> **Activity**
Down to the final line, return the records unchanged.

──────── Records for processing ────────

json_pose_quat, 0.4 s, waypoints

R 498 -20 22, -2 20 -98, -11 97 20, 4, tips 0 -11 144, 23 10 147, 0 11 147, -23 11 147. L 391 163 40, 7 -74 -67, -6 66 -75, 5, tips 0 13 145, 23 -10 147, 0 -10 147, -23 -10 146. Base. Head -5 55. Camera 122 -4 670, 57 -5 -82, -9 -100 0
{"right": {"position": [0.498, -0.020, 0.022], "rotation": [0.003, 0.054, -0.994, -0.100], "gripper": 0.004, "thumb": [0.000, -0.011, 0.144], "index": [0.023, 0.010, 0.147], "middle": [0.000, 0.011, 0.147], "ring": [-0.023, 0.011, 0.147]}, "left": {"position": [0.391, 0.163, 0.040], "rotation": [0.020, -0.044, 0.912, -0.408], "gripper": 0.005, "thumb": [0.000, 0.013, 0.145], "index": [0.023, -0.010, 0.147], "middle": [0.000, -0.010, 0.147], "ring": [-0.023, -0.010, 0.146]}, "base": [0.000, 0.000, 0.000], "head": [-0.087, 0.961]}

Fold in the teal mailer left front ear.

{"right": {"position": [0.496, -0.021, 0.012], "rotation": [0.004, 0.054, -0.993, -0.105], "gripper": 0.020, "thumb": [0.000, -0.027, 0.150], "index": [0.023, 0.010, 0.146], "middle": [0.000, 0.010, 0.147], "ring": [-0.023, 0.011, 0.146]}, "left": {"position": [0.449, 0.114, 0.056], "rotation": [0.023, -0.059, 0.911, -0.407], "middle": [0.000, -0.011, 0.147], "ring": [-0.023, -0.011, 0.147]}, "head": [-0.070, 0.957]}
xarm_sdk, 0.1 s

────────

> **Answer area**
json_pose_quat, 0.4 s, waypoints

R 498 -20 22, -2 20 -98, -11 97 20, 4, tips 0 -11 144, 23 10 147, 0 11 147, -23 11 147. L 391 163 40, 7 -74 -67, -6 66 -75, 5, tips 0 13 145, 23 -10 147, 0 -10 147, -23 -10 146. Base. Head -5 55. Camera 122 -4 670, 57 -5 -82, -9 -100 0
{"right": {"position": [0.498, -0.020, 0.022], "rotation": [0.003, 0.054, -0.994, -0.100], "gripper": 0.004, "thumb": [0.000, -0.011, 0.144], "index": [0.023, 0.010, 0.147], "middle": [0.000, 0.011, 0.147], "ring": [-0.023, 0.011, 0.147]}, "left": {"position": [0.391, 0.163, 0.040], "rotation": [0.020, -0.044, 0.912, -0.408], "gripper": 0.005, "thumb": [0.000, 0.013, 0.145], "index": [0.023, -0.010, 0.147], "middle": [0.000, -0.010, 0.147], "ring": [-0.023, -0.010, 0.146]}, "base": [0.000, 0.000, 0.000], "head": [-0.087, 0.961]}

Fold in the teal mailer left front ear.

{"right": {"position": [0.496, -0.021, 0.012], "rotation": [0.004, 0.054, -0.993, -0.105], "gripper": 0.020, "thumb": [0.000, -0.027, 0.150], "index": [0.023, 0.010, 0.146], "middle": [0.000, 0.010, 0.147], "ring": [-0.023, 0.011, 0.146]}, "left": {"position": [0.449, 0.114, 0.056], "rotation": [0.023, -0.059, 0.911, -0.407], "middle": [0.000, -0.011, 0.147], "ring": [-0.023, -0.011, 0.147]}, "head": [-0.070, 0.957]}
xarm_sdk, 0.1 s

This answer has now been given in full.